Starting with this and then looking at collisions that still occur will probably provide insights on how to get better.

When I saw the question, I had essentially the same idea as @example. I wrote a function providing a graph tag such that the tag coincides for two isomorphic graphs.

This tag consists of the sequence of out-degrees in ascending order. You can hash this tag with the string hash function of your choice to obtain a hash of the graph.

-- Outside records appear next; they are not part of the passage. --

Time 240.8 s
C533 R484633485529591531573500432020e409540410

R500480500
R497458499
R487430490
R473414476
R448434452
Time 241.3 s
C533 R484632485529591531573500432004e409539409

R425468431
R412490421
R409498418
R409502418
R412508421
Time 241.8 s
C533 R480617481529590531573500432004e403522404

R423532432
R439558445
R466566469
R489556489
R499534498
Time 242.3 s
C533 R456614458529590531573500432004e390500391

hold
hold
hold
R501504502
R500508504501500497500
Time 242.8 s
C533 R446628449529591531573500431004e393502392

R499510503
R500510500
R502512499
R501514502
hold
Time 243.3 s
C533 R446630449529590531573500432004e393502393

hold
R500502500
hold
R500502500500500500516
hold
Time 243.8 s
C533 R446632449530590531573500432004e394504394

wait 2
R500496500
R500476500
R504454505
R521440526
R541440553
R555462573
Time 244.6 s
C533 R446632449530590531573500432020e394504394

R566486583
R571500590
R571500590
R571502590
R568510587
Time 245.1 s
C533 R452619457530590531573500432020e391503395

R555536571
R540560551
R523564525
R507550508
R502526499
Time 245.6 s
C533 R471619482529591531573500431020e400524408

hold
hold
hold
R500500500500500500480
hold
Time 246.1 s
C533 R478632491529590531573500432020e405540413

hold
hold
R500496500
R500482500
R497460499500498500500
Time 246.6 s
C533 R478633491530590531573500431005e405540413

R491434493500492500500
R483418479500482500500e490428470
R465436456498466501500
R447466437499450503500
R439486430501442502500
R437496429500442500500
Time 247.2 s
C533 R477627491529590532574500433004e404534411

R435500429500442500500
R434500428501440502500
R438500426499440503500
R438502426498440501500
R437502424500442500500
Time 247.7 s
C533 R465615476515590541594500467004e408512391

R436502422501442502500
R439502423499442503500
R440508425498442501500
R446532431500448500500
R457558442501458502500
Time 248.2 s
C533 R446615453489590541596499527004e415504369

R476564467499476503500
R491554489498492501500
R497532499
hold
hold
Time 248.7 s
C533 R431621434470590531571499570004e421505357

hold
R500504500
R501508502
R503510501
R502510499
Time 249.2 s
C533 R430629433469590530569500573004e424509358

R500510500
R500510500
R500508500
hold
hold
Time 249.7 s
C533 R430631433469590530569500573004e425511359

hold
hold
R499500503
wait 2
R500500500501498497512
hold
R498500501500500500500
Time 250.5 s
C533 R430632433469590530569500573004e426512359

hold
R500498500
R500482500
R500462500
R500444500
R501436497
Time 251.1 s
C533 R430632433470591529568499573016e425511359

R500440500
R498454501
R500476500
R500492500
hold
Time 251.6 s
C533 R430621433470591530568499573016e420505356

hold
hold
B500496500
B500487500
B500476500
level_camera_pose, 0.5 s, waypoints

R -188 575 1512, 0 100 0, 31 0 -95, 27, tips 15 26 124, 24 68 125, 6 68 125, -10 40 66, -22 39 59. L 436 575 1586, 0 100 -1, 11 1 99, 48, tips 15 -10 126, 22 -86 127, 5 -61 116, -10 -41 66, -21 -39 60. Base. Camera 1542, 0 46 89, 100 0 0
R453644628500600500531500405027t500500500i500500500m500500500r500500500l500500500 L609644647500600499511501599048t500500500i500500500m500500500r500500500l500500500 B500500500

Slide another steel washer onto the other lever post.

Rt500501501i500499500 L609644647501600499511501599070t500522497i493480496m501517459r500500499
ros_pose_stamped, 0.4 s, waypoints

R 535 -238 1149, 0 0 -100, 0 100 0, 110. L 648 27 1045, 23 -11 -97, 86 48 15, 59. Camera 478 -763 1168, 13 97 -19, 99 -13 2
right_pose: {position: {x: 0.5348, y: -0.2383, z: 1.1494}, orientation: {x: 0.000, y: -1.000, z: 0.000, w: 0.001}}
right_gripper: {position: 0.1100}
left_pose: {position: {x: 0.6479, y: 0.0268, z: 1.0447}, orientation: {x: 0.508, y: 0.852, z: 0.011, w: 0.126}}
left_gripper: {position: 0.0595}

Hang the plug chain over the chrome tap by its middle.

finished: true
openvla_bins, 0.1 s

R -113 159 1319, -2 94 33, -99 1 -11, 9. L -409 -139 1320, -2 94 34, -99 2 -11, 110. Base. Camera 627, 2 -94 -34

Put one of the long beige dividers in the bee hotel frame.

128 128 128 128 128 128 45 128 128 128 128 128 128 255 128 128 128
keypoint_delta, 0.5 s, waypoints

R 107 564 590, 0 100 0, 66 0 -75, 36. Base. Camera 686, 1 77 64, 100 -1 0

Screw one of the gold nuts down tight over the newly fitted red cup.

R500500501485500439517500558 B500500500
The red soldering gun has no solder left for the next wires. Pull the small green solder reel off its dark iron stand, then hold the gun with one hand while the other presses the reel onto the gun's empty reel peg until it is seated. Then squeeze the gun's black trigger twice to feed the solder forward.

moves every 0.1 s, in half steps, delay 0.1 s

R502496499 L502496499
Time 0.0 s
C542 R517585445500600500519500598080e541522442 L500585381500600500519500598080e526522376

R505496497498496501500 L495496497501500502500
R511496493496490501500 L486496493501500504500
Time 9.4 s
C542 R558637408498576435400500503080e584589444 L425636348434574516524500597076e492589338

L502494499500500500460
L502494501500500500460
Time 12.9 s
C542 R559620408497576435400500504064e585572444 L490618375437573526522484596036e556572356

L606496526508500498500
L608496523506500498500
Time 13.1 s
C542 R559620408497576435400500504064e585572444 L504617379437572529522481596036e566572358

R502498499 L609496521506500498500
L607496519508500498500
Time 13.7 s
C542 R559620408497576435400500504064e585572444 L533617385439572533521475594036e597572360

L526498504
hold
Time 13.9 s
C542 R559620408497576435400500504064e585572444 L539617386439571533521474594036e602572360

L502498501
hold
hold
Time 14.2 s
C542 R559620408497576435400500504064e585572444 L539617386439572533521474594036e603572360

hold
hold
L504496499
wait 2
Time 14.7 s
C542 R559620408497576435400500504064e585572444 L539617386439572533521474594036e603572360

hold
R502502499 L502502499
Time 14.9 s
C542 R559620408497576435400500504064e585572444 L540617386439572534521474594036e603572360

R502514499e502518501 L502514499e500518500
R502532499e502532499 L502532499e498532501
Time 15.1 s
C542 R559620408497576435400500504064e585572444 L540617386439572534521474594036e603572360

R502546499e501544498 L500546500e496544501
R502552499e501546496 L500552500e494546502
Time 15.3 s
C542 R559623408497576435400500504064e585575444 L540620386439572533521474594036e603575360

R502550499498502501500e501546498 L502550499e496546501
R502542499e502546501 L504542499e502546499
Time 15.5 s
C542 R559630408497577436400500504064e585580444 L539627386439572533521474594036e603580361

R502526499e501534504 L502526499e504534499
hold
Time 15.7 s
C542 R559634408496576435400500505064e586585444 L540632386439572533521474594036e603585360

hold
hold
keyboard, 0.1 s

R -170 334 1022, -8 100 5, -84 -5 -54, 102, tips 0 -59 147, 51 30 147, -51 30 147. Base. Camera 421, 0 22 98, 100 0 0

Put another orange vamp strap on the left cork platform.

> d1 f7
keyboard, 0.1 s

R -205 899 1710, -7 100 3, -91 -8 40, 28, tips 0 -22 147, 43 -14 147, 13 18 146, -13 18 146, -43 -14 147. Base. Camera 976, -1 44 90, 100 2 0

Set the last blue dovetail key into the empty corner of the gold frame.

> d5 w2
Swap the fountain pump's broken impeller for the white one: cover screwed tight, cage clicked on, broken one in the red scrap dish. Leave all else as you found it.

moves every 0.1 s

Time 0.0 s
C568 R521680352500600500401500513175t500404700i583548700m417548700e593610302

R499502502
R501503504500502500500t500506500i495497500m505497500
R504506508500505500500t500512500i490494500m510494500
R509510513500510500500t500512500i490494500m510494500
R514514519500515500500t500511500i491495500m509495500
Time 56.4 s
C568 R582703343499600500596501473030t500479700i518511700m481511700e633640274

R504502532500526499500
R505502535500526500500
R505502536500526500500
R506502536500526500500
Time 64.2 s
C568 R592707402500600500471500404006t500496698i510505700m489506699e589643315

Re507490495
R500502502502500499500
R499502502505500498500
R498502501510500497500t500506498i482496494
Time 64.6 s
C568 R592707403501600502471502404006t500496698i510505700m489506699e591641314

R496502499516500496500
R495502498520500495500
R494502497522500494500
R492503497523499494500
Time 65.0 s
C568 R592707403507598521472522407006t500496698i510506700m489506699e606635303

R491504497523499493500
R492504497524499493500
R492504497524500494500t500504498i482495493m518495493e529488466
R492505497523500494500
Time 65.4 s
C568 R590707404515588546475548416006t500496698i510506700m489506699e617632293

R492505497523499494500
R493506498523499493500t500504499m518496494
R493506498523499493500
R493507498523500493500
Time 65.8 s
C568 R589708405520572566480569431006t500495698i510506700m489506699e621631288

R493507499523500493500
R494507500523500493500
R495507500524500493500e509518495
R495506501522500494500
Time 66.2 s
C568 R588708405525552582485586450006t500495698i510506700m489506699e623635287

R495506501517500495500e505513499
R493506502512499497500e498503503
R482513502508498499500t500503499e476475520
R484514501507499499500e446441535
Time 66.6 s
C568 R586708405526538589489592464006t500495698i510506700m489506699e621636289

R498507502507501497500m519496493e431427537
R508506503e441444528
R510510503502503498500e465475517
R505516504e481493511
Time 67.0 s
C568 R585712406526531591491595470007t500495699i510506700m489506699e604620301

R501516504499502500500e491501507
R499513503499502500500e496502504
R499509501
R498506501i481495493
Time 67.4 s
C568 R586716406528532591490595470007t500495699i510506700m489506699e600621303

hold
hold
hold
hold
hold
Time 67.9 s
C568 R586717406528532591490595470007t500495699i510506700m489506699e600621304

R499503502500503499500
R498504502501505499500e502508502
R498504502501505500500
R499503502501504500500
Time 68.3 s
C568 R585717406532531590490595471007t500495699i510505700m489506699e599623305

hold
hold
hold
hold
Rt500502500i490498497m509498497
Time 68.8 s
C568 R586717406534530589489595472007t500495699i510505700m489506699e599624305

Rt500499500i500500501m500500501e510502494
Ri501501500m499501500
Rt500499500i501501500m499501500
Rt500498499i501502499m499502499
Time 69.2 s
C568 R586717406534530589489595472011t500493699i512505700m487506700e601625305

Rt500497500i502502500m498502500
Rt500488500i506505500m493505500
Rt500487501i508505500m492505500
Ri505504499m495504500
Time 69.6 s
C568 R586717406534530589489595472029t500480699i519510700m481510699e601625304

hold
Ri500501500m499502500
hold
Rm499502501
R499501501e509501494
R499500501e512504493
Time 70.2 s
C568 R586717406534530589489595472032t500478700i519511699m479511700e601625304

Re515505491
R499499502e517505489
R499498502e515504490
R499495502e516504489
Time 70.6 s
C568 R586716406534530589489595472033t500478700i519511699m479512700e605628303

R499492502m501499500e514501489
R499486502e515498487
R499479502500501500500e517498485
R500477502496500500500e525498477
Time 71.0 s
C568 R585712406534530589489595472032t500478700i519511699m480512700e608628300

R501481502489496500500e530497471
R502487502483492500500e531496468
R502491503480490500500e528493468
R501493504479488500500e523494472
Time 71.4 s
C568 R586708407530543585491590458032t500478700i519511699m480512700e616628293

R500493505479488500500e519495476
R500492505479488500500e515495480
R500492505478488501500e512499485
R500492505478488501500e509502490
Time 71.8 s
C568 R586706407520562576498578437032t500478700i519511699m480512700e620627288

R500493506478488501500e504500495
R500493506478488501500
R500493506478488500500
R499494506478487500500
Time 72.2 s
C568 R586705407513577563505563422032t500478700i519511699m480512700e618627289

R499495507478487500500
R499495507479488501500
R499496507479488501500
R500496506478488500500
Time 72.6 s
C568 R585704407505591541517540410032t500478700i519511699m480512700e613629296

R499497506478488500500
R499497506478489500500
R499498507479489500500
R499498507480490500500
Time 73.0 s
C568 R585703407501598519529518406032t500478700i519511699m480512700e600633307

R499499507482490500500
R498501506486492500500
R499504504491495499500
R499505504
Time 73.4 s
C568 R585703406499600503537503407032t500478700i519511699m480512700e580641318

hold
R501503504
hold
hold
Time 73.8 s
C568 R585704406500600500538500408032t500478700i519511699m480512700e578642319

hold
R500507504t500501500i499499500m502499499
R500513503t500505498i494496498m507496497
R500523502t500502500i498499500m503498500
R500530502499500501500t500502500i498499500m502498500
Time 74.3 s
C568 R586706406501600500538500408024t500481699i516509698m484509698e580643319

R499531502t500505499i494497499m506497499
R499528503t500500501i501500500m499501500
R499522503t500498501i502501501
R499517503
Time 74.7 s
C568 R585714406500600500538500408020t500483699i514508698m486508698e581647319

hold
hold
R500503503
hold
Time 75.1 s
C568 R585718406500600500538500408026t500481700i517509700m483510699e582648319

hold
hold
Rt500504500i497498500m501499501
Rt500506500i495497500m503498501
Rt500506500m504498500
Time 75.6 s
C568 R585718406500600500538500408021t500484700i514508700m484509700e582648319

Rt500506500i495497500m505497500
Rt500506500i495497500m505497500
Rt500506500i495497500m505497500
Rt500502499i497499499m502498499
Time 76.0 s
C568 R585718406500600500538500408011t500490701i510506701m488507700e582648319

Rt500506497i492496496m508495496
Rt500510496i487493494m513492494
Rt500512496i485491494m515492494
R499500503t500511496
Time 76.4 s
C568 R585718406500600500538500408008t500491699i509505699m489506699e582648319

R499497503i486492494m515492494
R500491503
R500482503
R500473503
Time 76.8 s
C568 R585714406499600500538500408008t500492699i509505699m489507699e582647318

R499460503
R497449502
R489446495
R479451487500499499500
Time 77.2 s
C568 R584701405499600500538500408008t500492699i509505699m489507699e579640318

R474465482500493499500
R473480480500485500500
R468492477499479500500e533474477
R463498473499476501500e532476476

**Edit:** I expressed my proposal in the context of @NeilG’s original question. The only modification to make to his code is to redefine the `hashkey`

function as:

```
def hashkey(self):
return tuple(sorted(map(len,self.lt.values())))
```

With suitable ordering of your descendents (and if you have a single root node, not a given, but with suitable ordering (maybe by including a virtual root node)), the method for hashing a tree ought to work with a slight modification.

Example code in this StackOverflow answer, the modification would be to sort children in some deterministic order (increasing hash?) before hashing the parent.

Even if you have multiple possible roots, you can create a synthetic single root, with all roots as children.